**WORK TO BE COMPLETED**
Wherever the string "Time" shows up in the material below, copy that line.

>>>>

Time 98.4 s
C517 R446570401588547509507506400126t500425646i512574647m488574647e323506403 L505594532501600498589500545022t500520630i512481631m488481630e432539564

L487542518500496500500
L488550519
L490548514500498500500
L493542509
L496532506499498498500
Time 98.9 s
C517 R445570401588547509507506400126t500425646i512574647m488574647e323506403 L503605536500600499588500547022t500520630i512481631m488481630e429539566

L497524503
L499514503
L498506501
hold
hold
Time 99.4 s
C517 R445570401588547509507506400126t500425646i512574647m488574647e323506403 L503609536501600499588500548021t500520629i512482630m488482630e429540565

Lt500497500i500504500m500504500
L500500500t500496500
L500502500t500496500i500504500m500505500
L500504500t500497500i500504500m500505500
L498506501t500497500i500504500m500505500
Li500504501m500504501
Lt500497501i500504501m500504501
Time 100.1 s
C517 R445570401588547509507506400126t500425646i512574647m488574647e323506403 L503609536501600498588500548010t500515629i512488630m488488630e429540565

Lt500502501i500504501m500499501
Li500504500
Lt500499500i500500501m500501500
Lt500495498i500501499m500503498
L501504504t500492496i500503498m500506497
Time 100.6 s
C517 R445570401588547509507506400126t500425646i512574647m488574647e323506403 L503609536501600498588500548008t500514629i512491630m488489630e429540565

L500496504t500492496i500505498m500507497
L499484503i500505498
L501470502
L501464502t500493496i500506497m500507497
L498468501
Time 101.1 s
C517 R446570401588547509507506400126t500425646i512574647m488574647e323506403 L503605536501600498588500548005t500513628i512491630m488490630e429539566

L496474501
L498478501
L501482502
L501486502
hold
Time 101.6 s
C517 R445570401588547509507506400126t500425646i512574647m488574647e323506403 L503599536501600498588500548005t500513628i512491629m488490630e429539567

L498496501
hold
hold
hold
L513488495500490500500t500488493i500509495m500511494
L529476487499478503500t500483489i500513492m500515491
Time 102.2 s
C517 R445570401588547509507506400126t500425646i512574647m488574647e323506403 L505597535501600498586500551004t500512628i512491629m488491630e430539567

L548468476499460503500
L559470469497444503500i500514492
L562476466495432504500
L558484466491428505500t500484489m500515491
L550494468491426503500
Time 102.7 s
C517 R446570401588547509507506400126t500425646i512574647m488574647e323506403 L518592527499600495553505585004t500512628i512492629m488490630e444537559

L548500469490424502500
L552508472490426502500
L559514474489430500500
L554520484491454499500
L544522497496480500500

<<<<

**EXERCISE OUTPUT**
Time 98.4 s
Time 98.9 s
Time 99.4 s
Time 100.1 s
Time 100.6 s
Time 101.1 s
Time 101.6 s
Time 102.2 s
Time 102.7 s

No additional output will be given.